The most recent major change in transplantation has been the increasing range of  donors being considered suitable since the turn of the century. UK transplant programmes were at first  dominated by use of deceased donors, but this became more challenging as various social changes (not least the introduction of seat belts) reduced the incidence of lethal traffic accidents, and more and more deceased donors were less ideal, mainly older people dying for example of stroke.  Confidence grew in the use of living related donors as increasing registry data increasingly showed significant benefit in graft survival  compared to deceased donors. And then the use of living unrelated donors emerged, as more and more evidence accumulated  of good outcomes with such donors even with poor HLA matching. This opened the way to widespread use of spousal donation, and recognition of its benefits in quality of life for both recipient and spouse, and also to the small but growing use of altruistic donation. These taken together have gradually increased transplantation rates, increasing the range of suitable recipients and suitable donors.

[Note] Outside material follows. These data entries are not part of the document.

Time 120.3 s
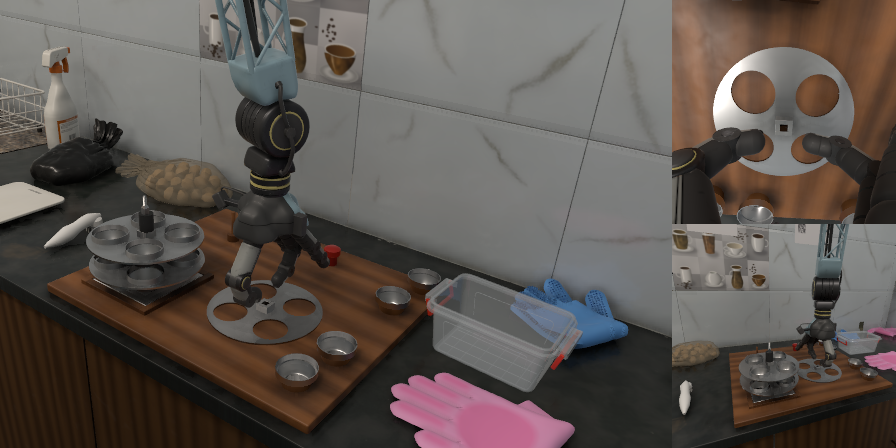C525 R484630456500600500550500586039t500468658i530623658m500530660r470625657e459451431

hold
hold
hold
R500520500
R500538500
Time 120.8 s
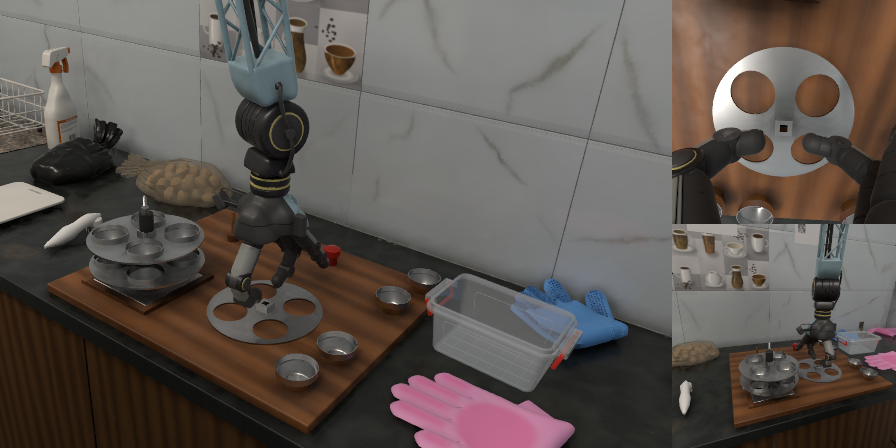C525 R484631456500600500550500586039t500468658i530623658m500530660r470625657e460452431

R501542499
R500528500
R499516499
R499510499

The one major innovation in surgical technique has been laparoscopic donor nephrectomy, first used in the UK in the late 199os and now the norm, making the offer to be a living donor much less daunting than previously.

Renal anaemia

A disappointment (though not unexpected) was the inability of maintenance dialysis to correct renal anaemia. The management approach until the late 1980s was often characterised by collusion between clinicians and patients. Clinicians had no effective means of raising haematocrit other than frequent transfusion with its inevitable disadvantages of iron overload and increased risk of circulating antibodies which compromised transplant opportunities.  To make the situation tolerable both clinicians and patients would persuade each other that it was ‘not too bad’ living chronically with haemoglobin concentrations below 80g/l as was commonly the case for dialysis patients – whereas in truth most patients felt exhausted and profoundly debilitated.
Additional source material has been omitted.